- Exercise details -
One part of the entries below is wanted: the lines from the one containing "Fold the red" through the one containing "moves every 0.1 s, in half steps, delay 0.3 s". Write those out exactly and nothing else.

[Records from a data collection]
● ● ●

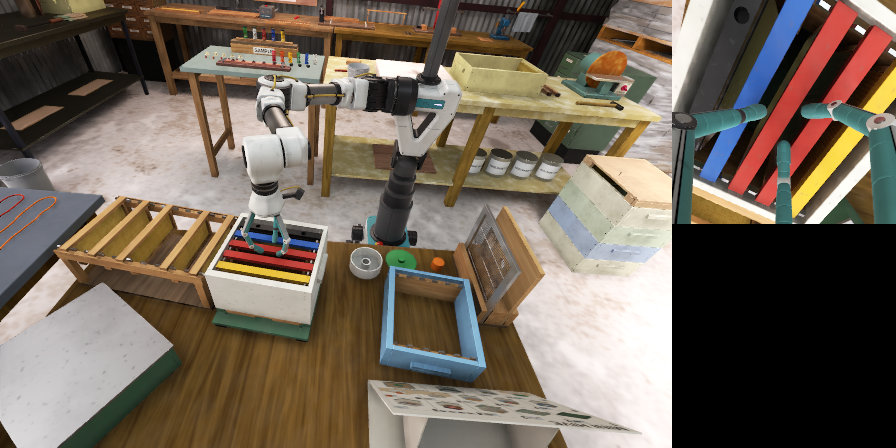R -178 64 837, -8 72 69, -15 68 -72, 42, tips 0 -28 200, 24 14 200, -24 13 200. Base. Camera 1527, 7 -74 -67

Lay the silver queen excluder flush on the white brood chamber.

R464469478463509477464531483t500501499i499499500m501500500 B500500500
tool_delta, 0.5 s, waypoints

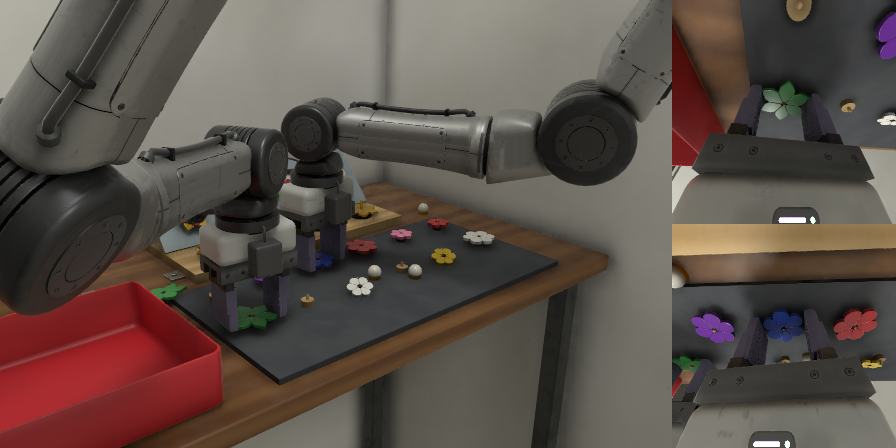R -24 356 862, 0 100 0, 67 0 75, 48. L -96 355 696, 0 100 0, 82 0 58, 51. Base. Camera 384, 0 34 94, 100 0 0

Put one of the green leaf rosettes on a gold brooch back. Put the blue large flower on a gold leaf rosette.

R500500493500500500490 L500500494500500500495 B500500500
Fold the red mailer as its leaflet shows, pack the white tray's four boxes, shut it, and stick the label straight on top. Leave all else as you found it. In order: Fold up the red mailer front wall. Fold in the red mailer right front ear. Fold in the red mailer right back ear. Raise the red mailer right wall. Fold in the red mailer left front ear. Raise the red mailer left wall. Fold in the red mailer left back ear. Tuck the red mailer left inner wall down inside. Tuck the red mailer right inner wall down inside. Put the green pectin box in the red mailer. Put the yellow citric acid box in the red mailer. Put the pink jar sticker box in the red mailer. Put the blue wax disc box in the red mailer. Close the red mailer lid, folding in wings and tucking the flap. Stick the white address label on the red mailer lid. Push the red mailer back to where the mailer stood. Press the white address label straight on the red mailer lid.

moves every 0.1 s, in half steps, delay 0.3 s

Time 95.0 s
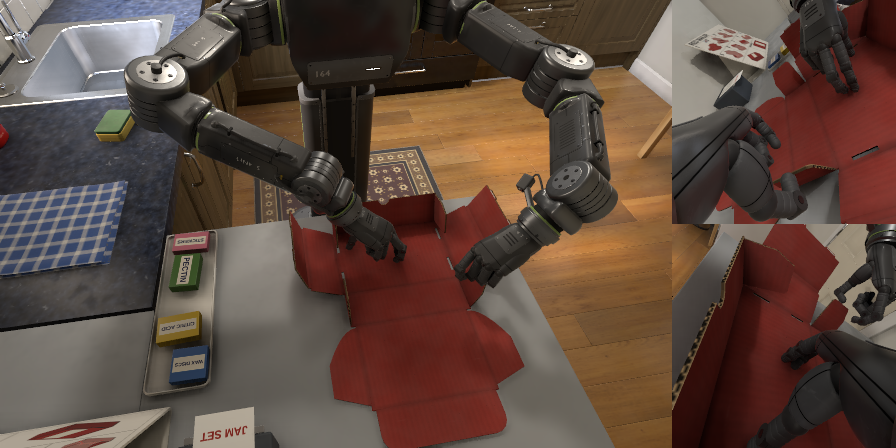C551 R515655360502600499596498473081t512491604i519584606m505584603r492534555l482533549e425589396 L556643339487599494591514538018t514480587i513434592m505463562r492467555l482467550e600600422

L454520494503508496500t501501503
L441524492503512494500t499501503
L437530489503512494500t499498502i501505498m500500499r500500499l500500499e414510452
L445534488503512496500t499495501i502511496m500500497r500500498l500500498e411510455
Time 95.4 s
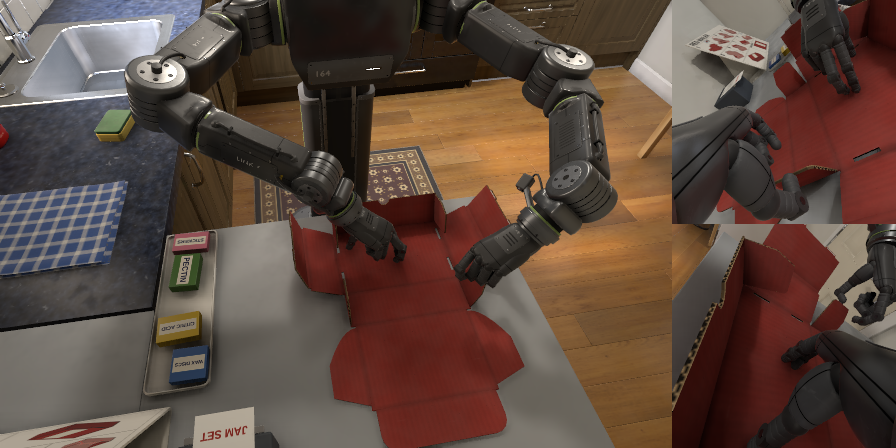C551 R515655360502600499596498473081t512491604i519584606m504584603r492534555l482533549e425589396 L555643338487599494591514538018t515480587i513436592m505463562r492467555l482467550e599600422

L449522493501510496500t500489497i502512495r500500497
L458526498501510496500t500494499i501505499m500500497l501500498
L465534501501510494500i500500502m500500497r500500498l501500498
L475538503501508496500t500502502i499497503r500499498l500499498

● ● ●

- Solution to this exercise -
Fold the red mailer as its leaflet shows, pack the white tray's four boxes, shut it, and stick the label straight on top. Leave all else as you found it. In order: Fold up the red mailer front wall. Fold in the red mailer right front ear. Fold in the red mailer right back ear. Raise the red mailer right wall. Fold in the red mailer left front ear. Raise the red mailer left wall. Fold in the red mailer left back ear. Tuck the red mailer left inner wall down inside. Tuck the red mailer right inner wall down inside. Put the green pectin box in the red mailer. Put the yellow citric acid box in the red mailer. Put the pink jar sticker box in the red mailer. Put the blue wax disc box in the red mailer. Close the red mailer lid, folding in wings and tucking the flap. Stick the white address label on the red mailer lid. Push the red mailer back to where the mailer stood. Press the white address label straight on the red mailer lid.

moves every 0.1 s, in half steps, delay 0.3 s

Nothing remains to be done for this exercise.